Он опустил голову, приблизился к Якобсену, нагнулся к нему и прошептал:
– Правда, все правда. От первого до последнего слова, включая то, как я мыл ботинки в ручейке. И про солдата тоже. Он меня лапал, он мне уже залез в штаны, но я успел убежать. Знаете почему? Он сунул мне палец между ягодиц, а у меня жопа была плохо вытерта. Мне стало жутко стыдно. Я стукнул его локтем в живот и убежал. Хотя до того взял у него шоколадку… – Дирк разогнулся, прошелся по комнате и сказал: – Девочку никто не искал, разумеется. Я же говорил, она была сиротка, ничья. А тетка, которая ее кормила, наверное, только рада была ее исчезновению. Не пришла ночевать, ну и бог с ней. Меня очень подмывало поговорить с матерью. Как-то выяснить, не впрямую, конечно, без оскорбительных слов, но все-таки понять, откуда что берется. Откуда взялись эти чудесные, на самом деле английские ботиночки.
– Действительно, откуда? – прищурился Якобсен. – Вам было двенадцать лет, какой же у вас был тогда размер ноги?
– Ну, соответственный, – ответил Дирк. – Пятый, наверное. Или тридцать четыре по метрической системе. Я был довольно мелким мальчишкой.
– А они были точно английскими?
– Клянусь!
– Ну, допустим, союзники поставляли в Германию детскую обувь, – сказал Якобсен. – А какой это был год, если точно?
– Сорок восьмой.
– Ну слава богу, камень с сердца, – вздохнул Якоб-сен. – Такие поставки действительно были. Я это точно знаю.

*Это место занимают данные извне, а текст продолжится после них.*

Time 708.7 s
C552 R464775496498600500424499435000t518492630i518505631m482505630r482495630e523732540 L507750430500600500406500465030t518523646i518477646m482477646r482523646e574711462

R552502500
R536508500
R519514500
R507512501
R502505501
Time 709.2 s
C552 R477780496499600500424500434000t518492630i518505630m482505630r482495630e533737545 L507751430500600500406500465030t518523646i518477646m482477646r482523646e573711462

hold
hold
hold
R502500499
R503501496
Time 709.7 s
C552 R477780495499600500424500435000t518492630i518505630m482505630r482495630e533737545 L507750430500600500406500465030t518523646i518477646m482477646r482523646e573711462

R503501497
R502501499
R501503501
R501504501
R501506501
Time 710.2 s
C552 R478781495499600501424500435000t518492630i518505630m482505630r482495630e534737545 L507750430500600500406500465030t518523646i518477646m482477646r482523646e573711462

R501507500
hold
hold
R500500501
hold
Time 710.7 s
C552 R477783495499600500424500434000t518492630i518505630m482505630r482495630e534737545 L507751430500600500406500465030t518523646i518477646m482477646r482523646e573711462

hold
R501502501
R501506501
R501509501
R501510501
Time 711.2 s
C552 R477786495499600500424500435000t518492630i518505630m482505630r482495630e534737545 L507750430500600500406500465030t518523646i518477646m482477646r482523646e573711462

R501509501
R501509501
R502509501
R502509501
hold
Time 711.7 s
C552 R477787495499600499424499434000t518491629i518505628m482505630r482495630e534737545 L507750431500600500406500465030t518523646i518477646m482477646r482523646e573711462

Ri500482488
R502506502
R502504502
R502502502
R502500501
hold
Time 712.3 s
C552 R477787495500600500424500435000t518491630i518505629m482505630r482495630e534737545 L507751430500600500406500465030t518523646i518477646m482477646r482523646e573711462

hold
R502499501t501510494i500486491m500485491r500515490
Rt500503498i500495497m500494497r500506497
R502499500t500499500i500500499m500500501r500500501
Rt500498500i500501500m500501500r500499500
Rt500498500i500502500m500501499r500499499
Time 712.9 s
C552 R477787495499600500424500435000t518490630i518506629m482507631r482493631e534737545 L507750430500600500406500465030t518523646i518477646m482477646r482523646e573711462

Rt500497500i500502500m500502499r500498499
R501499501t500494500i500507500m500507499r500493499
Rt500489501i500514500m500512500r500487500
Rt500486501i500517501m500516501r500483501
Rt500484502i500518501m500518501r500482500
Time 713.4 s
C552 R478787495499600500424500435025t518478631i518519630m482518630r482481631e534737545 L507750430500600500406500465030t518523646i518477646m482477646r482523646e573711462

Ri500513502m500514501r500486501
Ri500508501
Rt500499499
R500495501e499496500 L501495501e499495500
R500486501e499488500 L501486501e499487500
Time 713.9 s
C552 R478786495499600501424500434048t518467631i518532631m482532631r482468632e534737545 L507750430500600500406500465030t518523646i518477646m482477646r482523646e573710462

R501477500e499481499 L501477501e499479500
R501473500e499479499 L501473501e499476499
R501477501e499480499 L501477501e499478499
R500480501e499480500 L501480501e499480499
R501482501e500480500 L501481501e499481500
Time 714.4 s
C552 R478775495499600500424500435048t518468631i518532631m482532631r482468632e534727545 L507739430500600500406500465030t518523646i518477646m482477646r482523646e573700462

– А почему камень? – не понял Дирк.
– Да потому что если бы это был сорок пятый или сорок шестой год, то пришлось бы предположить, что какой-то мерзкий англосакс специально вез в оккупированную Германию детские ботиночки. Уж сами думайте, из каких соображений.
– Ну нет, – замотал головой Дирк.
– Вот и я говорю. Сорок восьмой год, все. Но разве, – продолжал Якобсен, – в сорок восьмом году Фрайбург все еще был в развалинах?
– Ого, – сказал Дирк, – страшное дело. В ноябре сорок четвертого его просто снесли. Под ноль.
– Но я все-таки проверю, – вдруг ощерился Якоб-сен. – Потому что я люблю, чтобы кругом была полная правда.
И он закинул ногу на ногу и повертел носком ботинка.
Дирк уже не в первый раз заметил, что подошвы ботинок разной толщины.
– Кстати, господин Якобсен, – вкрадчиво начал Дирк, – позвольте мне бестактный, но для актера очень важный вопрос. Вы мне рассказывали в одну из наших первых встреч, еще когда я гостил в вашем поместье, на стадии сценарных разработок, что в пятнадцать лет сломали ногу и в результате одна нога стала короче другой, правая, как я вижу, почти на четверть дюйма, и вот вы все решали, как лучше, то ли с утолщенной подошвой, то ли, наоборот, элегантно прихрамывать.
– Да-да, прекрасно помню. Этот вопрос, мой друг, я решаю чуть ли не каждое утро. У меня все туфли в двух комплектах. Обыкновенные и с толстой подошвой на правой ноге. Сначала я решил экономить и заказывал одну левую туфлю и две правые, но потом оказалось, что левая снашивается быстрее правой. Смешно, правда? Но ладно. В общем, когда-то я хожу вот так, как надо. А когда-то вот эдак, с некоторой демонической хромотой!